From: Martin Duerst <duerst@w3.org>
Date: Fri, 07 Sep 2001 08:14:00 +0900
To: <vinod@filemaker.com>, "Lenny Turetsky" <LTuretsky@salesforce.com>, "W3intl (E-mail)" <www-international@w3.org>
Message-Id: <4.2.0.58.J.20010907081205.03e20d20@localhost>

At 10:40 01/09/06 -0700, Vinod Balakrishnan wrote:
> >For all these, it's not too difficult. Shift-JIS uses bytes in
> >the 0x80-0x9F range, and has specific patterns. If there are
> >only very few characters outside us-ascii, it may not work,
> >but with more non-us-ascii characters, the probability
> >of success is going up very quickly.
>
>Shift-JIS represent the trailing bytes of double byte in 0x40-0xF0 range (
>only the leading byte is in high ASCII range ) . Also the Hankaku (single
>byte) Kana is represented as single byte in the high ASCII range.
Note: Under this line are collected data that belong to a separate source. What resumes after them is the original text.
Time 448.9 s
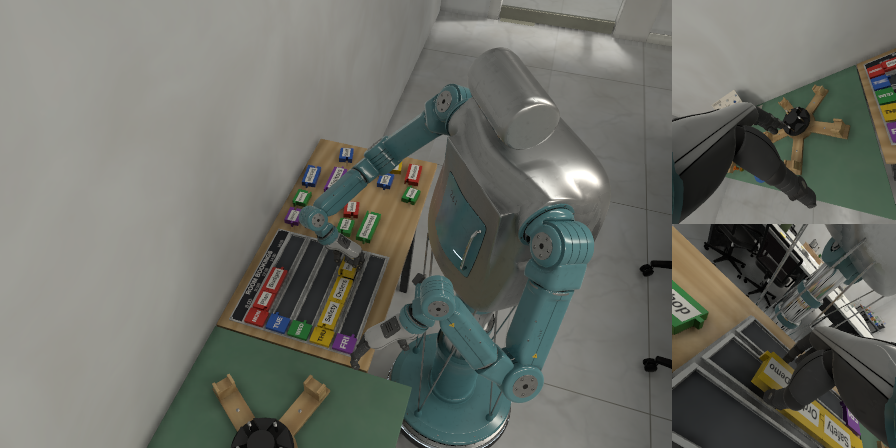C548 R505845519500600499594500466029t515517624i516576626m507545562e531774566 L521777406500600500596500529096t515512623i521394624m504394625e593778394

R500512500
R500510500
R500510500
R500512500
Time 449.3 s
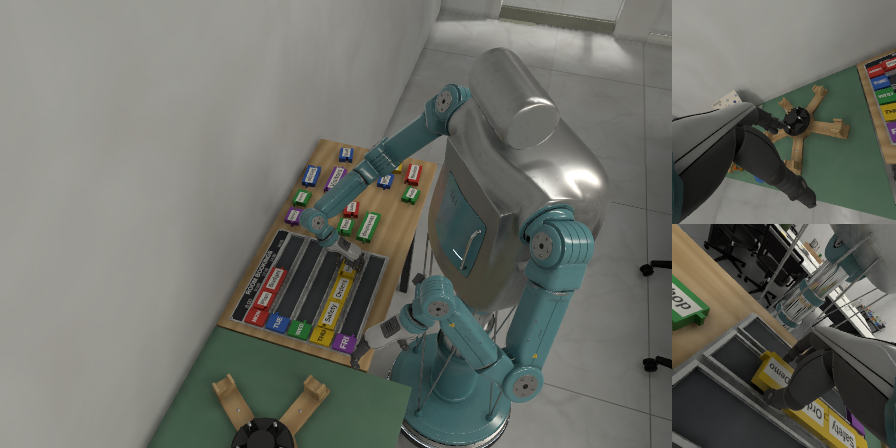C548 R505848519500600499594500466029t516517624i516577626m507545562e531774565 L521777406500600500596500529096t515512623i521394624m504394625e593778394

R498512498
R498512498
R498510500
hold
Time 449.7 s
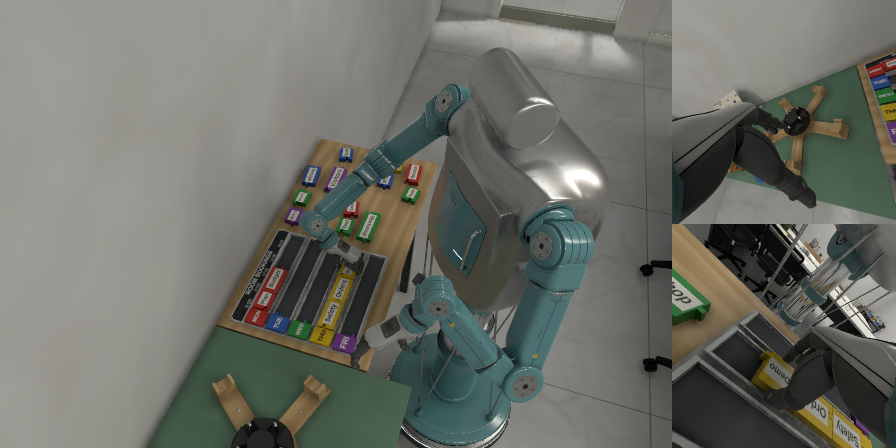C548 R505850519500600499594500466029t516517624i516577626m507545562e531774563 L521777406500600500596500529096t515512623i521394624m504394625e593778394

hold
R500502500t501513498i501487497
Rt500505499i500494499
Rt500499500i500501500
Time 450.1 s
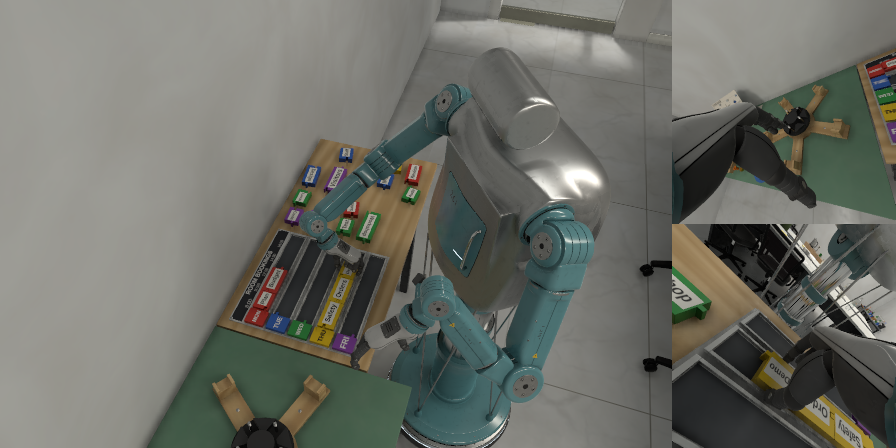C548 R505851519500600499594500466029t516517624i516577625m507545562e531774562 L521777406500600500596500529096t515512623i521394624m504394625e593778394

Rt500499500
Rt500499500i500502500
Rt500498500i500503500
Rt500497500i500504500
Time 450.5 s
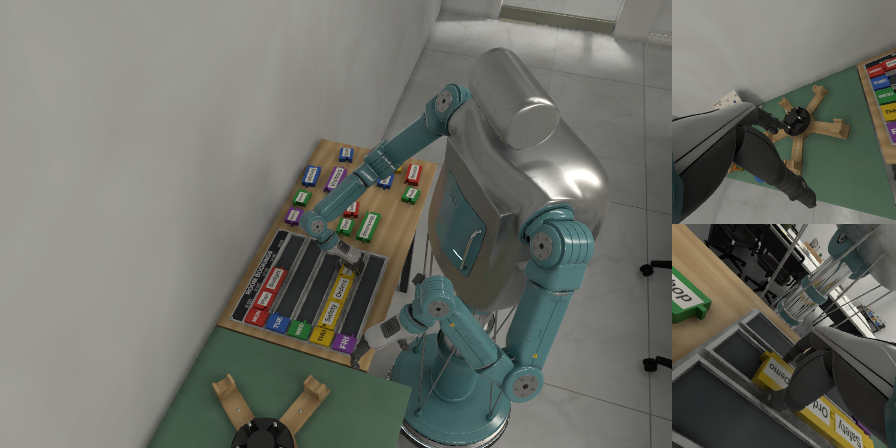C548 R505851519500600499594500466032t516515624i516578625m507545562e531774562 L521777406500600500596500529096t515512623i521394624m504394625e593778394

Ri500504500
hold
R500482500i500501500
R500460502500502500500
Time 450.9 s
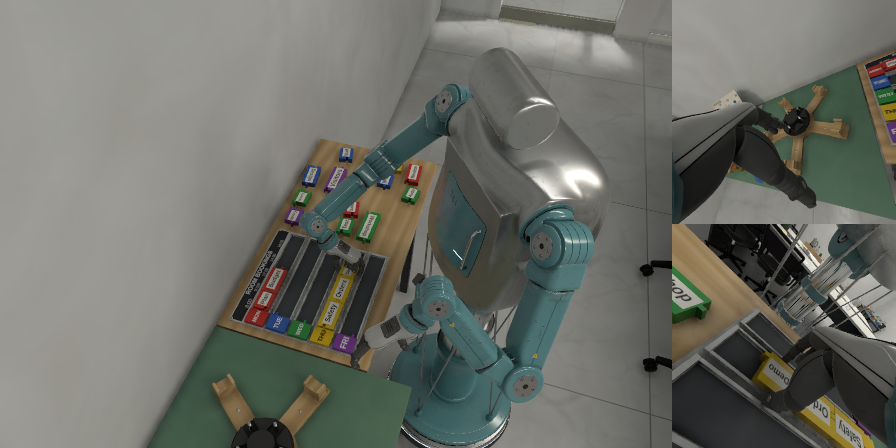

A Japanese
>text in Shift-JIS contains single byte kana and Kanji characters can be
>misinterpreted as Latin-1

Yes. Shift_JIS can have bytes in the 0x80-0x9F range, but Latin-1 doesn't.
If there is such a byte, Shift_JIS cannot be misinterpreted as Latin-1.
It may be misinterpreted as windows-1252, but that's a different story.

Regards,  Martin.

Received on Thursday, 6 September 2001 21:50:36 UTC